Rivayet odur ki:

Adamın biri eline balyozu alıp kocaman kayayı kırmaya çalışır. Vurur... Vurur... Ama bir türlü kırmayı beceremez.

Aradan epeyce zaman geçtikten sonra öyle bir darbe indirir ki, kaya tuzla buz olur. Adam kendi kendine mağrurlanarak şöyle düşünür, "Nasıl da bir vuruşta koskoca kayayı paramparça ettim."

Halbuki şöyle düşünmez. Aslında kayayı parçalayan attığı son darbe değil önceki darbeleriydi.

Çok zaman bu ince nüansın farkında olmadan nice ayrıntıları kaçırarak yaşıyoruz. Kendimizi bambaşka şeylere inandırarak ve gerçeklerden oldukça uzaklaşarak.

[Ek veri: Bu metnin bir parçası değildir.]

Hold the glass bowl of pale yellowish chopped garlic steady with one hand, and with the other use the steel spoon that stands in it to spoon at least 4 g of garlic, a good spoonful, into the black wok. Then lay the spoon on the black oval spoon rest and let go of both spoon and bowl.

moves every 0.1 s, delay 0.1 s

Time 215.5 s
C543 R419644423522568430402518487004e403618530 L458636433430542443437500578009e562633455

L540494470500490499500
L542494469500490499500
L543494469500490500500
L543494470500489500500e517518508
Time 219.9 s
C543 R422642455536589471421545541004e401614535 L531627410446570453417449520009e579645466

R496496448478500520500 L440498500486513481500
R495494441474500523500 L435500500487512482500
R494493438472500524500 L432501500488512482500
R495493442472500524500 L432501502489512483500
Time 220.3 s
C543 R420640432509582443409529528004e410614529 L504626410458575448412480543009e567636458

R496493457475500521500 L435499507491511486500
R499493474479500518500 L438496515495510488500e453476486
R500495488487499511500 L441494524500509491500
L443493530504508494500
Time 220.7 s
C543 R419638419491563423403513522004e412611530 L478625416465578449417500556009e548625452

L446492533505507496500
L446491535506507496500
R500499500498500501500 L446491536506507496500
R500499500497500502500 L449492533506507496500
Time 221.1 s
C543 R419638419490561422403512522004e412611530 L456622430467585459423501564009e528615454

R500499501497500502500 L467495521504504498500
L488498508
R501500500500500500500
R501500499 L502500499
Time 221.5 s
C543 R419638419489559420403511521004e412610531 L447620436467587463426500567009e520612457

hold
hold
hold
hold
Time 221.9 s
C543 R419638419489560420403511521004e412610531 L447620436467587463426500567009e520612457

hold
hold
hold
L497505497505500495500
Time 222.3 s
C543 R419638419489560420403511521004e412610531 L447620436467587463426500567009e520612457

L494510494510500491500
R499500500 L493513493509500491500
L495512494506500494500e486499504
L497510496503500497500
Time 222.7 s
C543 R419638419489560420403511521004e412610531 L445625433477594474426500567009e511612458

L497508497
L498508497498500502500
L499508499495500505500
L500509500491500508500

İnsanoğlunun maalesef en sık yaptığı hatalardan biri bu. Zannediyoruz ki çevremizdekiler bizi her zaman anlar, onlar bizi her zaman bilir ve onlar bizi her zaman sever. Bu sebeple çevremizdekilere istediğimiz gibi davranabiliriz diye düşünüyoruz. Bir gün onların da yorulabileceğini hiç düşünmüyoruz.

Bu konuda özgürlüğümüz var. Ancak nüans diyorum ya. İnce bir nüans. Biz istediğimiz gibi davrandıkça yanımızdaki insanların artık yanımızda, karşımızdaki insanların artık karşımızda olacaklarından emin olabiliyor muyuz?

Ben buna inananlardan değilim. Çünkü koskoca bir kaya bile dayanamayıp tuzla buz olurken; etten, kemikten yaratılan insanoğlu beklenen sabrı gösterip nasıl bir bütün olarak kalabilsin?

O yüzden ne olursa olsun her şeyin aynı yerde kalacağına inanmıyorum. Ben, "Sabrı çok insanlara dikkat edin. Onlar sabırları bittiğinde limanları yakarlar. Gemileri değil" sözüne inananlardanım.